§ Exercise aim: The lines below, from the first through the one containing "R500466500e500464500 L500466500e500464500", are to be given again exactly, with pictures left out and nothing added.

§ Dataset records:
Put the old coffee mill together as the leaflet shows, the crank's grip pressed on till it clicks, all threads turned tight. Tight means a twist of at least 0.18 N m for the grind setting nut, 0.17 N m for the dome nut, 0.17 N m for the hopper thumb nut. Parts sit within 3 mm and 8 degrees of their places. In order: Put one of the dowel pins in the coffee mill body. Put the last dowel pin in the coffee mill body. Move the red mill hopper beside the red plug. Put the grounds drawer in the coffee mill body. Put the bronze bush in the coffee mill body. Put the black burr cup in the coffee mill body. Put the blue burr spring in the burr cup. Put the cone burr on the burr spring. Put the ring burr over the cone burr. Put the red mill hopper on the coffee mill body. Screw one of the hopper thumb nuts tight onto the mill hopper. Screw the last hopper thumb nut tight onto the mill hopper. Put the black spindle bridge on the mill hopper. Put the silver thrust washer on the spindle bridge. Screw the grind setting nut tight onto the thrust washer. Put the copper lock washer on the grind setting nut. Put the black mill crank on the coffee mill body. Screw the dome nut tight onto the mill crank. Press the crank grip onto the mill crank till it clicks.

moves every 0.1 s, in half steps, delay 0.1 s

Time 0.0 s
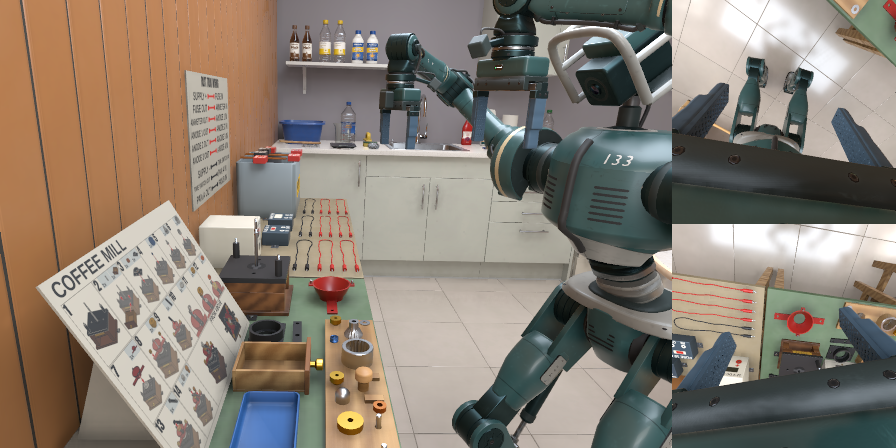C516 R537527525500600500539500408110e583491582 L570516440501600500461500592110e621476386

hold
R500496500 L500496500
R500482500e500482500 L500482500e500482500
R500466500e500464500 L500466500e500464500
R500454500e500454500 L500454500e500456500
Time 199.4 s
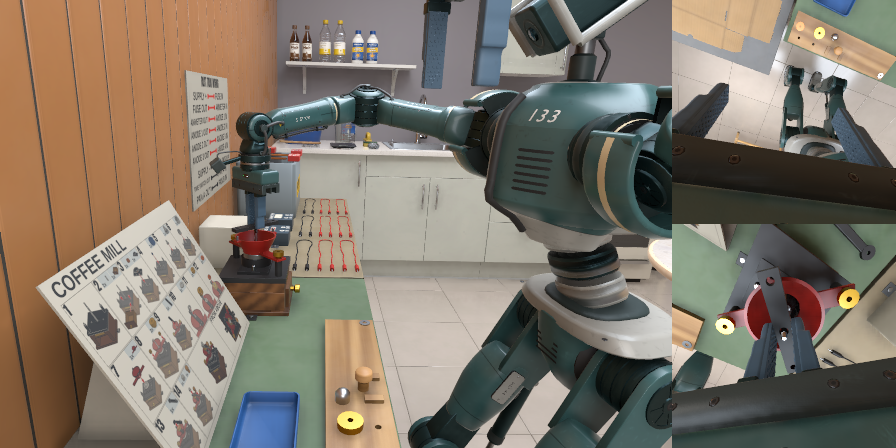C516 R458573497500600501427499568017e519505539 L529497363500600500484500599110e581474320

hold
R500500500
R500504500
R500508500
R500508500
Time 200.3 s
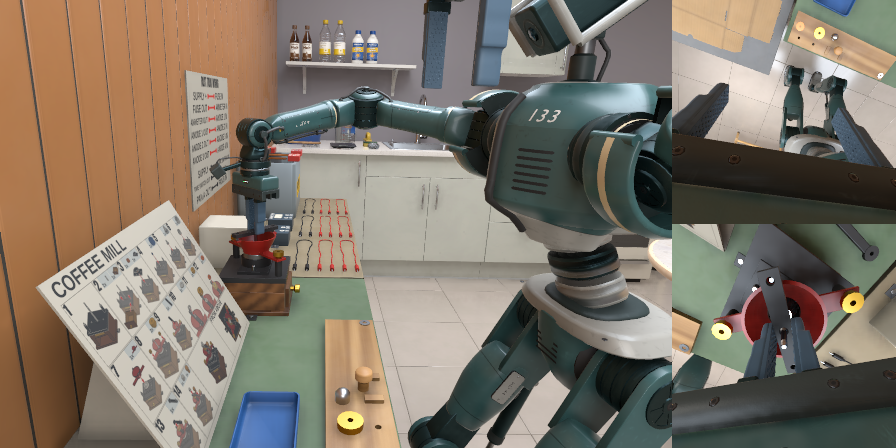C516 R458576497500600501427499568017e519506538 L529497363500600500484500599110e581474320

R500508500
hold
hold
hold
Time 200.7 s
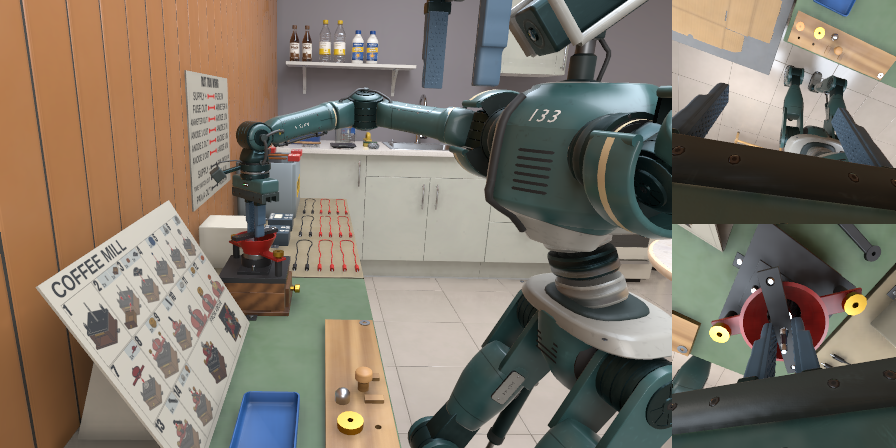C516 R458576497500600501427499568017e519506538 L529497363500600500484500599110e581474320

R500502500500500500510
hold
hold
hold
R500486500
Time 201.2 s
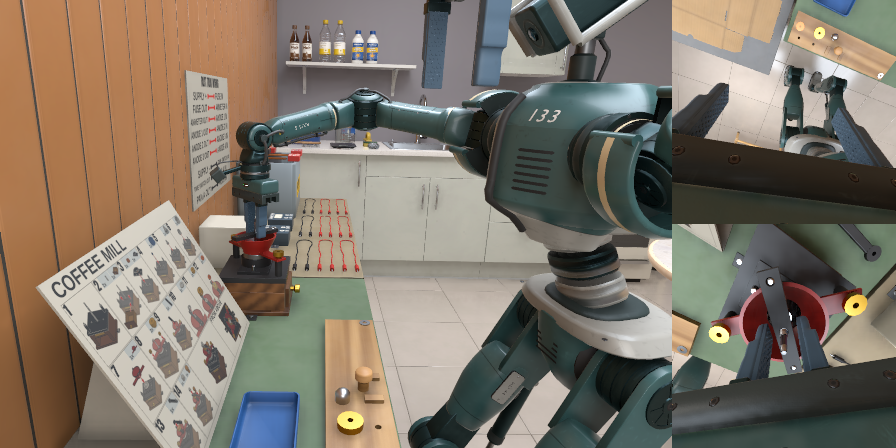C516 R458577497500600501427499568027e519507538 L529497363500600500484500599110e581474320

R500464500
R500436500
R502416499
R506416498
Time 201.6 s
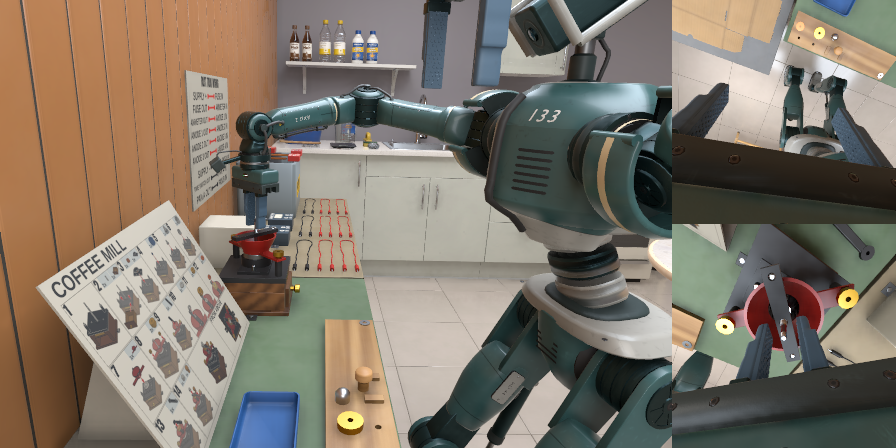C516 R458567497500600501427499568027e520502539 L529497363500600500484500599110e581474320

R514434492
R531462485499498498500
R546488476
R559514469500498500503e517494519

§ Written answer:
Put the old coffee mill together as the leaflet shows, the crank's grip pressed on till it clicks, all threads turned tight. Tight means a twist of at least 0.18 N m for the grind setting nut, 0.17 N m for the dome nut, 0.17 N m for the hopper thumb nut. Parts sit within 3 mm and 8 degrees of their places. In order: Put one of the dowel pins in the coffee mill body. Put the last dowel pin in the coffee mill body. Move the red mill hopper beside the red plug. Put the grounds drawer in the coffee mill body. Put the bronze bush in the coffee mill body. Put the black burr cup in the coffee mill body. Put the blue burr spring in the burr cup. Put the cone burr on the burr spring. Put the ring burr over the cone burr. Put the red mill hopper on the coffee mill body. Screw one of the hopper thumb nuts tight onto the mill hopper. Screw the last hopper thumb nut tight onto the mill hopper. Put the black spindle bridge on the mill hopper. Put the silver thrust washer on the spindle bridge. Screw the grind setting nut tight onto the thrust washer. Put the copper lock washer on the grind setting nut. Put the black mill crank on the coffee mill body. Screw the dome nut tight onto the mill crank. Press the crank grip onto the mill crank till it clicks.

moves every 0.1 s, in half steps, delay 0.1 s

Time 0.0 s
C516 R537527525500600500539500408110e583491582 L570516440501600500461500592110e621476386

hold
R500496500 L500496500
R500482500e500482500 L500482500e500482500
R500466500e500464500 L500466500e500464500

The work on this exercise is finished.